AWS Serverless Data Lake Jumpstart > Transforming your Data > Transform to Standardize Zone

Transform to Standardize Zone

Planning the Data Transformation Steps

It’s a good practice to plan the steps to transform your data. Based on the information we captured during data exploration stage, we can come up with the following transformation step:

Read raw data from S3.
Perform data transformation: Set appropriate data types.
Save processed dataset to S3 in a query optimized format.
Run crawlers to create tables
Query transformed data in Athena

Create Raw to Standardize Glue job

Go to Glue console.
In the left navigation panel, click ETL jobs.
On the AWS Glue Studio page, click Visual ETL.

taxi_zone_lookup

Adding Yellow Trips data from Amazon S3
- Click on the Source icon, choose S3.
- In the Data source – S3 bucket node, to specify the following information:
  - S3 URL: S3://{RAW_BUCKET}/nyc-taxi/taxi_zone_lookup/
Modify data types
- Click on the Transform icon, choose Change Schema.
- Change data type
Save transformed data to Amazon S3
- Click on the Target icon, choose Amazon S3.
- Specify the following information
  - Format – Parquet
  - Compression Type - Snappy
  - S3 Target Location S3://{Standardize_BUCKET}/taxi_zone_lookup/
Set job detail
- Specify Iam role
Run job
- Click Run.
Check output
- Go to standardize bucket in S3 console.

yellow_tripdata

Adding Yellow Trips data from Amazon S3
- Click on the Source icon, choose S3.
- In the Data source – S3 bucket node, to specify the following information:
  - S3 URL: S3://{RAW_BUCKET}/nyc-taxi/yellow_tripdata/
Modify data types
- Click on the Transform icon, choose Change Schema.
- Change data type
Save transformed data to Amazon S3
- Click on the Target icon, choose Amazon S3.
- Specify the following information
  - Format – Parquet
  - Compression Type - Snappy
  - S3 Target Location S3://{Standardize_BUCKET}/yellow_tripdata/
Set job detail
- Specify Iam role
Run job
- Click Run.
Check output
- Go to standardize bucket in S3 console.

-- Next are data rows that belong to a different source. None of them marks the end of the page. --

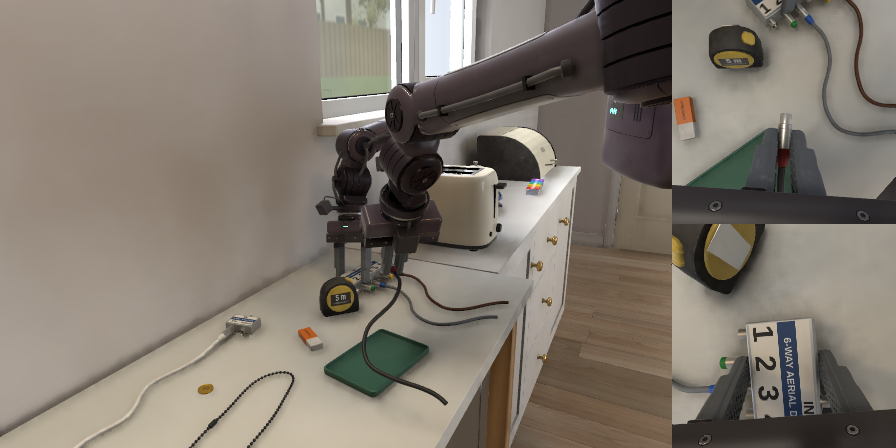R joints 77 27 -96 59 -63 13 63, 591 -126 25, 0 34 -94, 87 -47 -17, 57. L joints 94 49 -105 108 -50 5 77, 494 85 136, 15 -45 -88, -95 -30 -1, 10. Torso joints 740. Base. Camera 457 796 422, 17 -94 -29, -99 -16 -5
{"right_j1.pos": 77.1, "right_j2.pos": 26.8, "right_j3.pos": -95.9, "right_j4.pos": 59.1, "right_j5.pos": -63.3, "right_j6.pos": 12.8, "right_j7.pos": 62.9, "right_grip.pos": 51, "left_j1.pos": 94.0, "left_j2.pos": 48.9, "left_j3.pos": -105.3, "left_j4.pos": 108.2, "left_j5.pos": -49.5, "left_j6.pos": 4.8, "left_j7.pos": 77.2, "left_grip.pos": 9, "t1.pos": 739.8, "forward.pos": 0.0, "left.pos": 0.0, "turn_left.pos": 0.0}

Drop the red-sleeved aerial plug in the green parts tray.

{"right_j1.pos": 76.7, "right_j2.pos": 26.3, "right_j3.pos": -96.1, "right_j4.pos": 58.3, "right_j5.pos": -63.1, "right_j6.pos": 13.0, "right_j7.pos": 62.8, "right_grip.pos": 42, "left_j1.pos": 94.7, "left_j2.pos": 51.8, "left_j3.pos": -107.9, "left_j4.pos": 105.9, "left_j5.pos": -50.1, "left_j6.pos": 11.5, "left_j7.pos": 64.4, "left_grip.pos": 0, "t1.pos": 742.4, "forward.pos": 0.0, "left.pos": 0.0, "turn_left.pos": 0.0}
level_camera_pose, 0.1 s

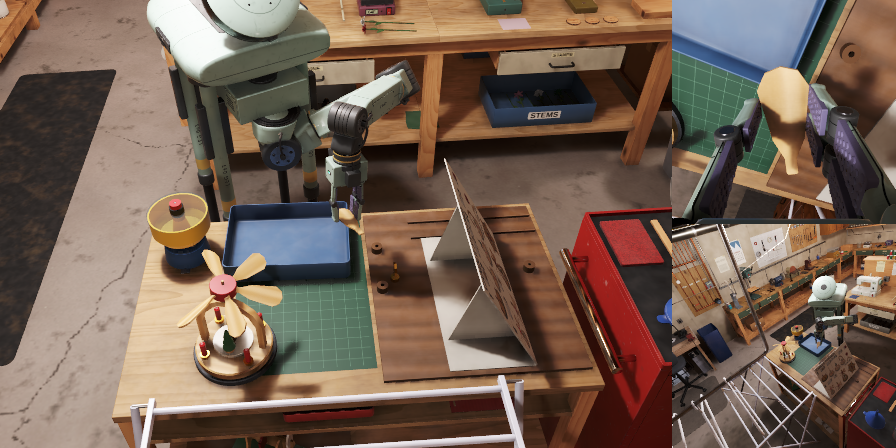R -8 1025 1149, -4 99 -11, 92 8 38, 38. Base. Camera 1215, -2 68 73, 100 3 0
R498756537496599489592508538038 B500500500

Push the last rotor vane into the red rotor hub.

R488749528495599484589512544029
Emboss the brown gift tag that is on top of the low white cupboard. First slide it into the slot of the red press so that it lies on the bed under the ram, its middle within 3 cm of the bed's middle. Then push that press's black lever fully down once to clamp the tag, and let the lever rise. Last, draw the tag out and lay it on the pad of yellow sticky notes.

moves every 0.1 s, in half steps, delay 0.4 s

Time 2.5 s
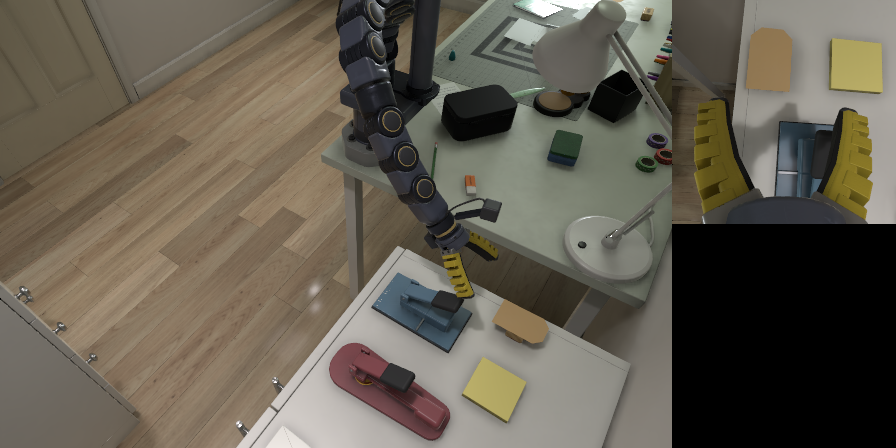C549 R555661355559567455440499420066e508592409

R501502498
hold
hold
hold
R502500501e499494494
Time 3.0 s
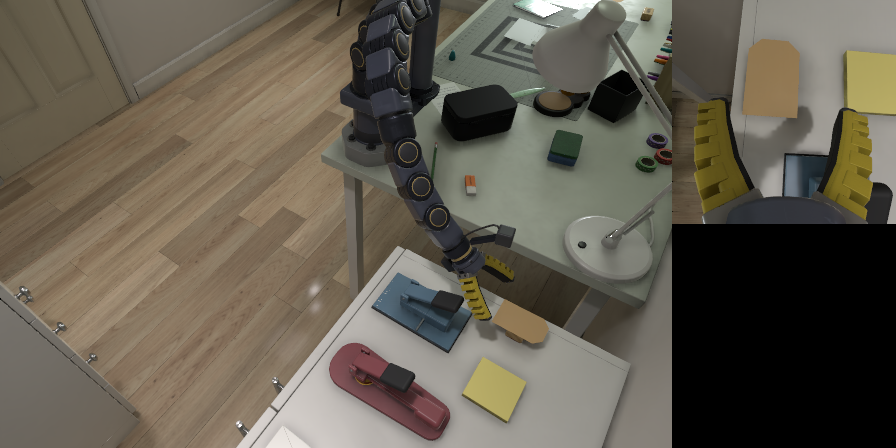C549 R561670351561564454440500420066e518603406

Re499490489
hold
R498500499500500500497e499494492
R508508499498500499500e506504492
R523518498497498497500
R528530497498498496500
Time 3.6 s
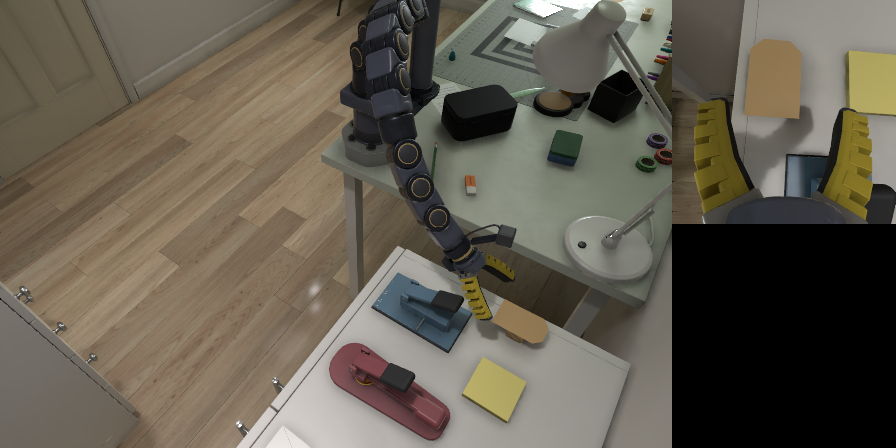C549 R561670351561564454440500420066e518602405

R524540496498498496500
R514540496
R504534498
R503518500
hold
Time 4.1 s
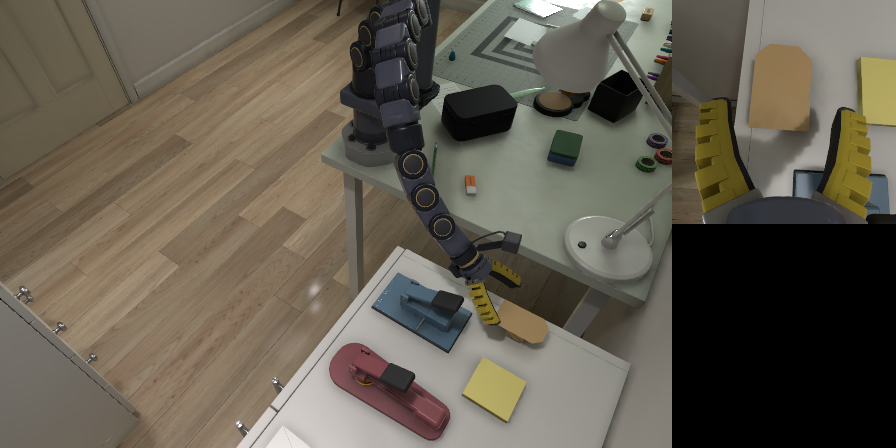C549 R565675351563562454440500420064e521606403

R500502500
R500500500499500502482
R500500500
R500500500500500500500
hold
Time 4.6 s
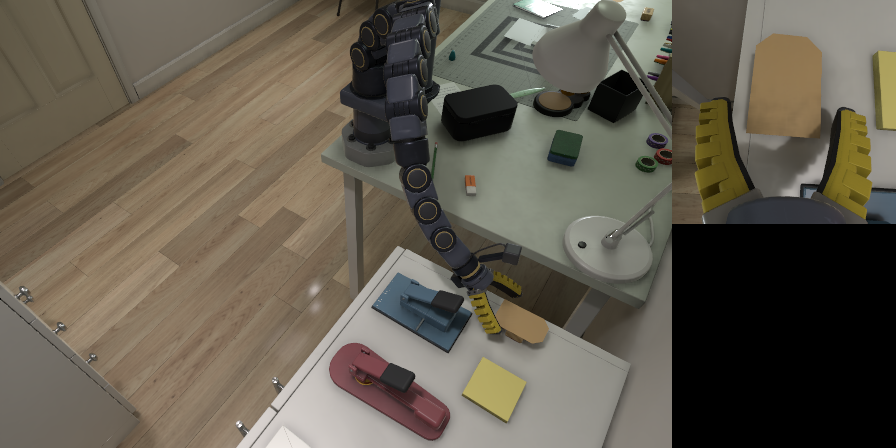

Run Crawlers to create Tables

Go to the AWS Glue Console.
In the left navigation menu, click Crawlers.
On the Crawlers page, select your crawler, and then click Run crawler.
In the left navigation menu, click Tables.
On the Tables page, click on table name to review the table metadata and schema information.

Query transformed data in Athena

Using Amazon Athena for the first time

Amazon Athena automatically stores query results and metadata information for each query that runs in a query result location that you can specify in Amazon S3. If necessary, you can access the files in this location to work with them. You can also download query result files directly from the Athena console.

Go to Athena console. Click Get Started
Choose Edit Settings, click on Browse S3 and select bucket as the value for the Location of query result - optional field.
Go to the top menu, click on Editor to return back to the Query editor page.

Query Standardize data

Choose database
Choose table
Choose preview table